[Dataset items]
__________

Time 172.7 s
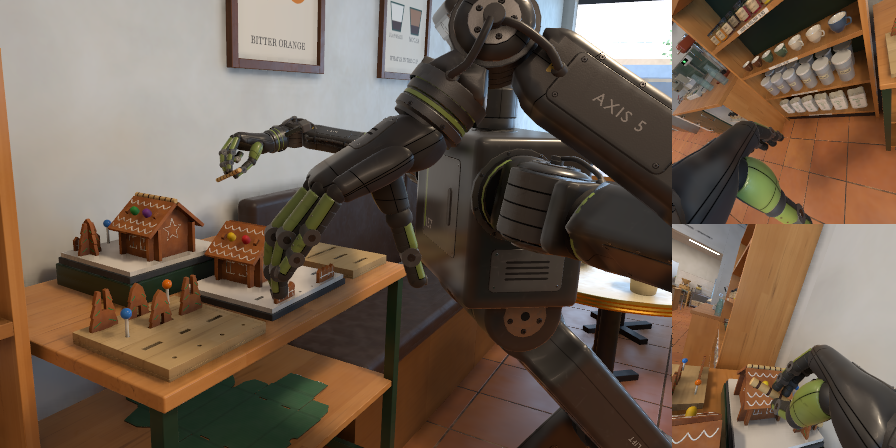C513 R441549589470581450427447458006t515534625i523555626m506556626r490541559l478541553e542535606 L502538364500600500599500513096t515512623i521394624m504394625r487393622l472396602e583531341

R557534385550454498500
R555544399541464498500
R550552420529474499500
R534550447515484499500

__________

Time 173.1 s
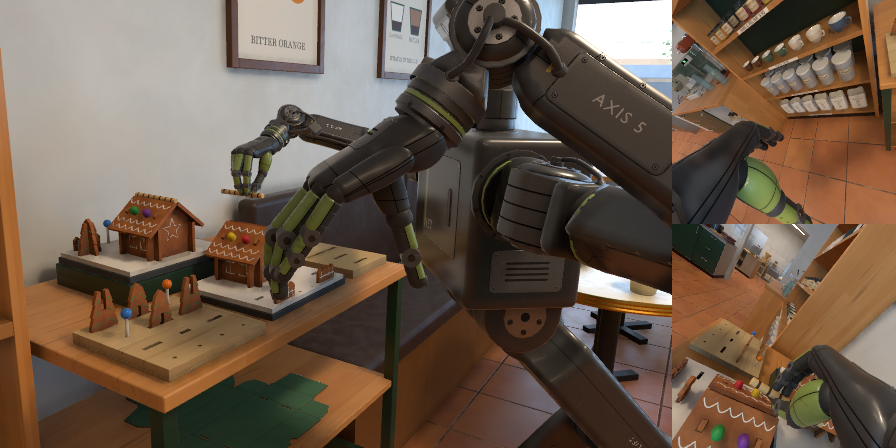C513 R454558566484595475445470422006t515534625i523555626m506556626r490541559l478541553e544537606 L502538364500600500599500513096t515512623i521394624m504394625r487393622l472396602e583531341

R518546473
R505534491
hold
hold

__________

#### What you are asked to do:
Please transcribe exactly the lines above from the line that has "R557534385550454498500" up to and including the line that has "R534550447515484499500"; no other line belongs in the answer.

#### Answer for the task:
R557534385550454498500
R555544399541464498500
R550552420529474499500
R534550447515484499500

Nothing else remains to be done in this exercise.